Фредди одобрительно улыбнулся.

— Ты стал изобретательным лгуном.

— В строительном бизнесе иначе нельзя. Так мы остановились на деньгах…

— Ничего подобного. Нам с тобой, старым друзьям, не пристало обсуждать деньги. Мы с тобой, дружище, давно переросли деньги как средство обмена.

— Что еще я могу тебе предложить? Любовь? Слезы? Вечную признательность? Или новый костюм для ныряния?

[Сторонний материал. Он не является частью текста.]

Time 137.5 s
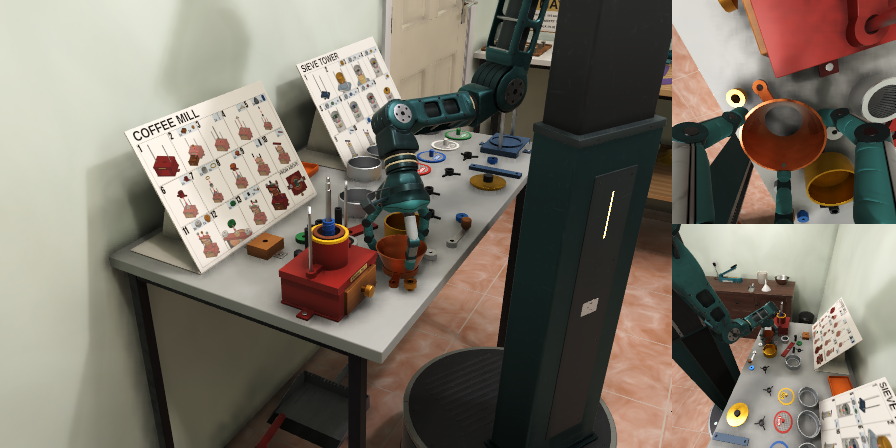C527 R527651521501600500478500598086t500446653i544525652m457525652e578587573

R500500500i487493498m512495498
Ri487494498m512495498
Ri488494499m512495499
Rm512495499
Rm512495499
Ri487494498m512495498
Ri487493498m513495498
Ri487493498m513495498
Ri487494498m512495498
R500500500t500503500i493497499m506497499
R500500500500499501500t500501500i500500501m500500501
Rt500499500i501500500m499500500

— Шутник! Играешь жизнью и смертью и при этом изволишь шутить? Теперь понятно, почему тебя любят женщины. Я скажу тебе все прямым текстом, Пайт. Один вопрос у нас с тобой так и остался открытым. Ты спал с Джорджиной, так ведь?

— Если она утверждает… Я уже забыл, как это было.

— Я же, с другой стороны, при всем искреннем восхищении твоей супругой, никогда…

— Конечно. Она бы никогда не согласилась. Она тебя ненавидит.

— Ничего подобного. Ее ко мне тянет.

— Она считает тебя подонком.

— Полегче. Здесь я заказываю музыку, и мне начинает надоедать твоя болтовня. Мне всего-то и нужно, что одна-единственная ночь. По-моему, очень скромно. Одна ночь с Анджелой. Подумай, парень. Скажи ей, что хочешь. Например, все. Исповедь полезна для спасения души.

— Ты требуешь невозможного, — сказал Пайт. — Хочешь, скажу, почему? Потому что тебе нечего предложить. Ты мерзкий никчемный урод.

Фредди не рассердился, а поставил себе пальцами рожки.

— Видал? Твоя работа! В этом ты большой мастер. А я всего-навсего легковерный обыватель, у которого, как известно, не задалась карьера по части соблазнения чужих жен. — Голое лицо Фредди стало еще уродливее. Это был уже зад бесформенного безглазого морского жителя, которому заднепроходное отверстие служит заодно ртом. — Ты сам выкопал эту могилу, голландец.

Пайт снова двинулся к двери, на сей раз беспрепятственно. Распахнув дверь, он удивленно отпрыгнул: Нэнси не выполнила отцовское приказание его и предпочла журналам подслушивание. Она держала во рту леденец. Она не знала нужных слов, но ее глаза понимали все.